Picoblaze offers a lot of bang for the buck. Especially in S3, where you have 1k program space. Since it sounds like you have to handle a lot of task which are not too time critical, I would go for the Picoblaze. Also, odification in the control algorithm are done much easier in the picoblaze than in a FSM.

Regards Falk

Reply to
Falk Brunner

The PicoBlaze is absolute gem and easy to use. At one block ram and under a hundred slices in size it is not that big, but can do quite a lot of work. One of the things that I like about it is that I can change its program without having to resynthesize and place and route again.

They are very well suited for large state machines that need to deal with events at microsecond or slower rates. We have used them on a V4FX with the TEMAC to offload a custom IP/UDP protocol at GIGE rates, on a Spartan3e to read the file system on a MiniSD card, and on a V2 to run the adapation algorithm of some adaptive filters. In all of these applications, I think that it was simpler to write the assembly code than it would have been to write a VHDL/Verilog state machine, and probably used less resources as well.

On the Xilinx web site, there is a fourm dedicated to the PicoBlaze with some links to PicoBlaze programs for IIC, serial ports etc that may be of interest to you as examples.

Regards,

John McCaskill

Reply to
John McCaskill

In general, if you can easily turn a hardware problem into software, that's probably the right thing to do.
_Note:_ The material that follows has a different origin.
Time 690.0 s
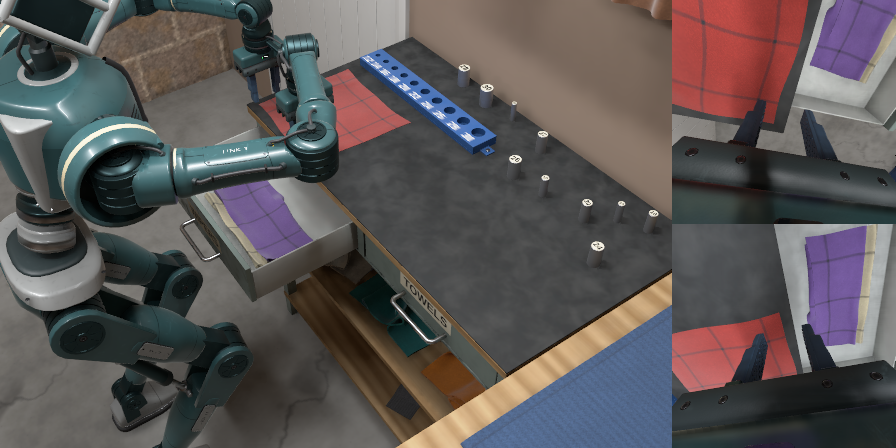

How many states will your system have? Will a circles and arrows drawing of your state machine fit on a page? For anything bigger than a page, I try hard to turn it into software. I find it much easier to deal with a complicated problem when thinking of it as software.

Do you have lots of multi way branches? Do you have enough time to turn them into a chain of two way branches? ...

The main disadvantage of using software is that you have to setup and maintain a software development environment in addition to your FPGA environment. That's usually a lot easier after you have done it the first time.

Another answer is to do (or try) both and see which one you like better.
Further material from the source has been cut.